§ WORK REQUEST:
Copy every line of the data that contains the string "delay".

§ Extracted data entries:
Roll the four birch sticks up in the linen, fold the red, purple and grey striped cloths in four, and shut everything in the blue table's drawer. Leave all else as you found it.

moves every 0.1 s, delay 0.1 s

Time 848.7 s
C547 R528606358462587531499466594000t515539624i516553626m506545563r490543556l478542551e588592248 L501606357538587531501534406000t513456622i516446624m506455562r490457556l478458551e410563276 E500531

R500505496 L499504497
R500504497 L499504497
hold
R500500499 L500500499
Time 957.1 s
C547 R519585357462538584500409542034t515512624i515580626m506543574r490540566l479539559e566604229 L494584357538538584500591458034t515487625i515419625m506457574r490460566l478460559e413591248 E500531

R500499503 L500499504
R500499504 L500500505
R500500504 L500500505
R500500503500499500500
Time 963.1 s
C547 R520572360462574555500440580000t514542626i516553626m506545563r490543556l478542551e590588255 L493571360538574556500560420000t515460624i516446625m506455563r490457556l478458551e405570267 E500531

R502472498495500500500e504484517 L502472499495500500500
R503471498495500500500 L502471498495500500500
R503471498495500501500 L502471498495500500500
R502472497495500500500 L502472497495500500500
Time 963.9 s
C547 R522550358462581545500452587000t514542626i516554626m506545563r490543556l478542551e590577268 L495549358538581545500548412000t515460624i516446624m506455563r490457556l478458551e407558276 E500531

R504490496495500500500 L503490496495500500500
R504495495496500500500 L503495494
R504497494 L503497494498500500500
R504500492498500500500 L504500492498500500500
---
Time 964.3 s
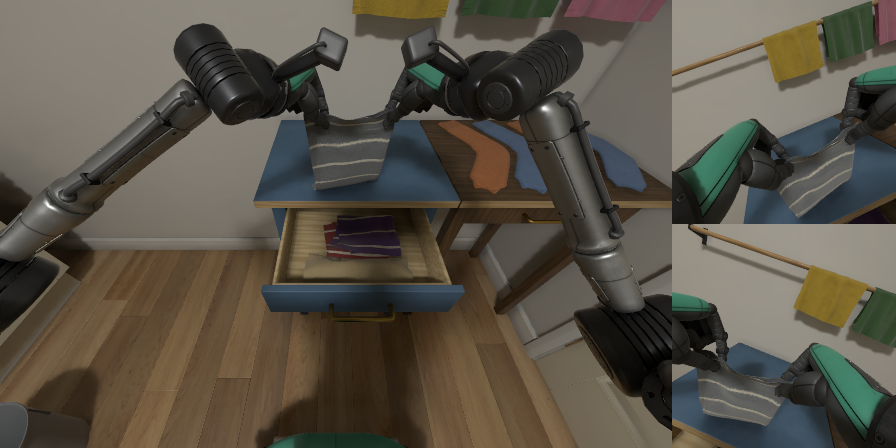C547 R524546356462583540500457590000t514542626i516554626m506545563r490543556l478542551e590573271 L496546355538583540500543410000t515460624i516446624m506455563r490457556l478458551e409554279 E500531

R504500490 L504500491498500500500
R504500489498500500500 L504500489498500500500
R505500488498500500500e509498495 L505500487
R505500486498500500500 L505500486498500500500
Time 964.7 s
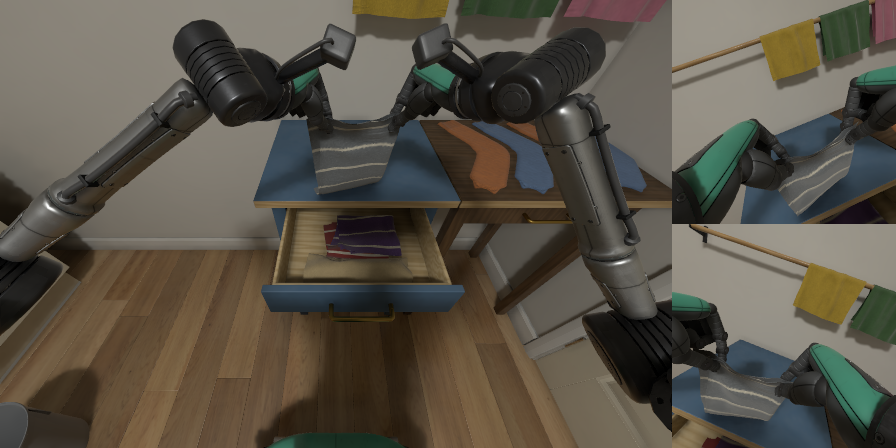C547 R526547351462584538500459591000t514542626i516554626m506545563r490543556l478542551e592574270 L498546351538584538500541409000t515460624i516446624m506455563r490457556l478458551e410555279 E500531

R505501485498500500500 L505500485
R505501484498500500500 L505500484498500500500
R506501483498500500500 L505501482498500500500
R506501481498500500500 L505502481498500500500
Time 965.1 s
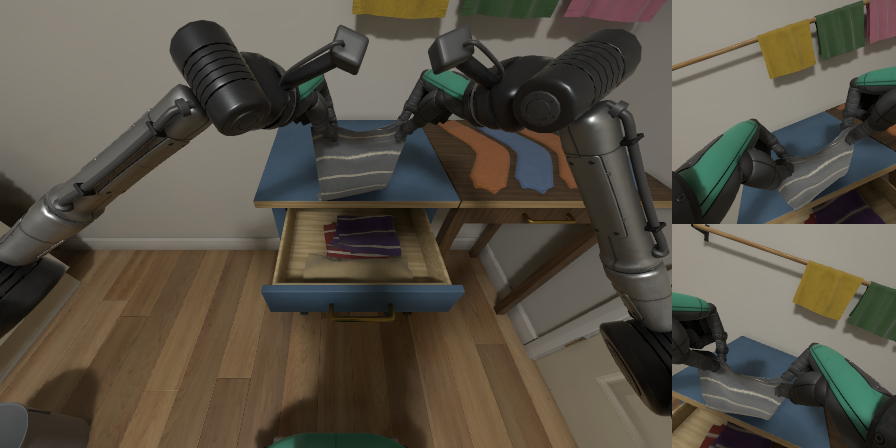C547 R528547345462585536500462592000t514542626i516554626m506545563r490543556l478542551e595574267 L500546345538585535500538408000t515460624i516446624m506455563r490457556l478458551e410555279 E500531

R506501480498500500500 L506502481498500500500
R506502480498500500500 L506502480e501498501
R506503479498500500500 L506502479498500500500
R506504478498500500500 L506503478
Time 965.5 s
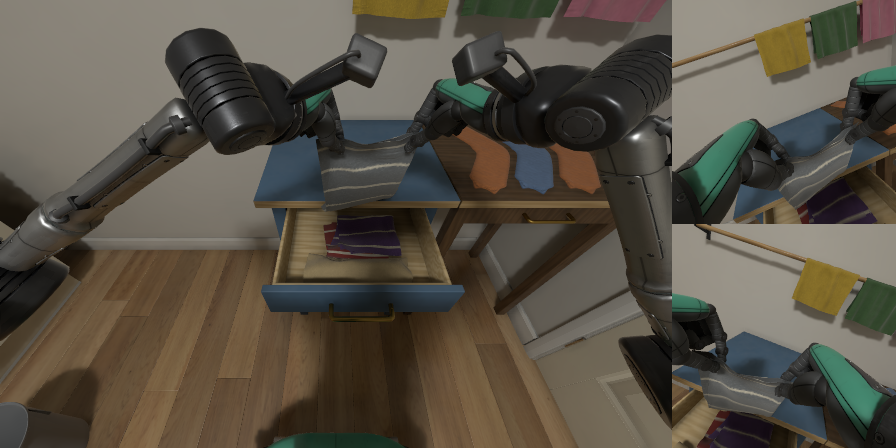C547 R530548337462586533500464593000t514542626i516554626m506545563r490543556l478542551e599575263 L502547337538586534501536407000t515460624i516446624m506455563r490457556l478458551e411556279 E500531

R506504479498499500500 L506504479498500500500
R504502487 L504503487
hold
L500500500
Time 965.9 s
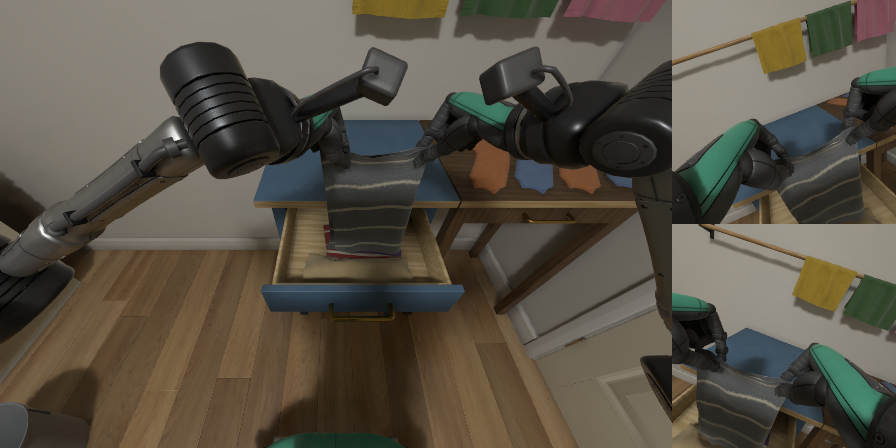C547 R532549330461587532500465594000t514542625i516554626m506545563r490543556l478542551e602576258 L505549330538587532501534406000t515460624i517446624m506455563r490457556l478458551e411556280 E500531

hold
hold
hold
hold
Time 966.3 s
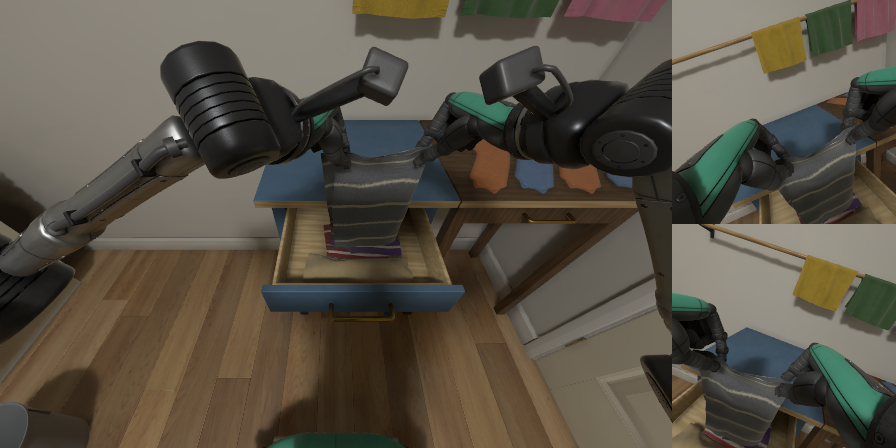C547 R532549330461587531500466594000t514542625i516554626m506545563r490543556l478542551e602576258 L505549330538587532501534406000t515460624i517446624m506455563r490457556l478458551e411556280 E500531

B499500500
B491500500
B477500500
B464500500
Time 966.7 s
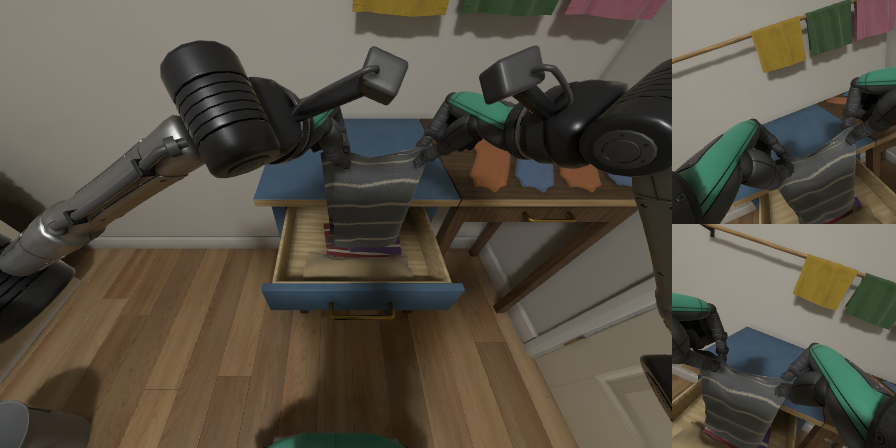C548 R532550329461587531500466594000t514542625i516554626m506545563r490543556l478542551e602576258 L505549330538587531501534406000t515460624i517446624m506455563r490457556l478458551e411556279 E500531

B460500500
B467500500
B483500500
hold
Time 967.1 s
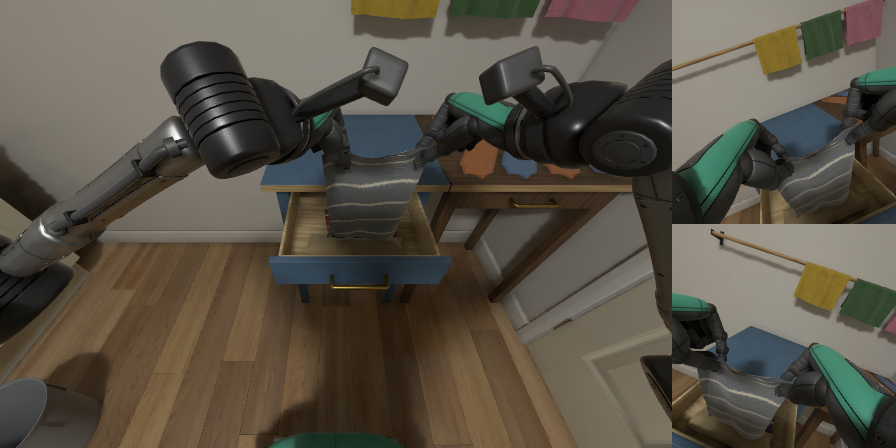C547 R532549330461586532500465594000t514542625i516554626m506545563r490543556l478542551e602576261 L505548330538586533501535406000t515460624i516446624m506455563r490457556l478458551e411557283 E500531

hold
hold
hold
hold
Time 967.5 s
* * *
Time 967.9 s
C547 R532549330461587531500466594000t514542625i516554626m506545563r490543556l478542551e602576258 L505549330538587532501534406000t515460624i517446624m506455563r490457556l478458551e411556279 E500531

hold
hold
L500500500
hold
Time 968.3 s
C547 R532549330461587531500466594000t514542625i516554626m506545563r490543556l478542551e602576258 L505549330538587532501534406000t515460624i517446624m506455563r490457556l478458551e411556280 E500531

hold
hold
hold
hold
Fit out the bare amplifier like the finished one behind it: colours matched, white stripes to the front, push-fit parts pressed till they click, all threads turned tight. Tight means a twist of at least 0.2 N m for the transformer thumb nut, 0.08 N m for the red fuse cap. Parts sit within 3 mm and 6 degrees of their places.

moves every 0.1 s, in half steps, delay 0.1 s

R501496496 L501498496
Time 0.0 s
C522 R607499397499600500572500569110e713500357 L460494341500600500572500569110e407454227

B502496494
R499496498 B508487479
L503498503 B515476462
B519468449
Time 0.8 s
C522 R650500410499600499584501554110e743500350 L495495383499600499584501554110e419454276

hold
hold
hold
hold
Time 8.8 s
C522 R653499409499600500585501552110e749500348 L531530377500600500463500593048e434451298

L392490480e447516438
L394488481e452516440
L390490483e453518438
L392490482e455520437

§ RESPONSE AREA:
moves every 0.1 s, delay 0.1 s
moves every 0.1 s, in half steps, delay 0.1 s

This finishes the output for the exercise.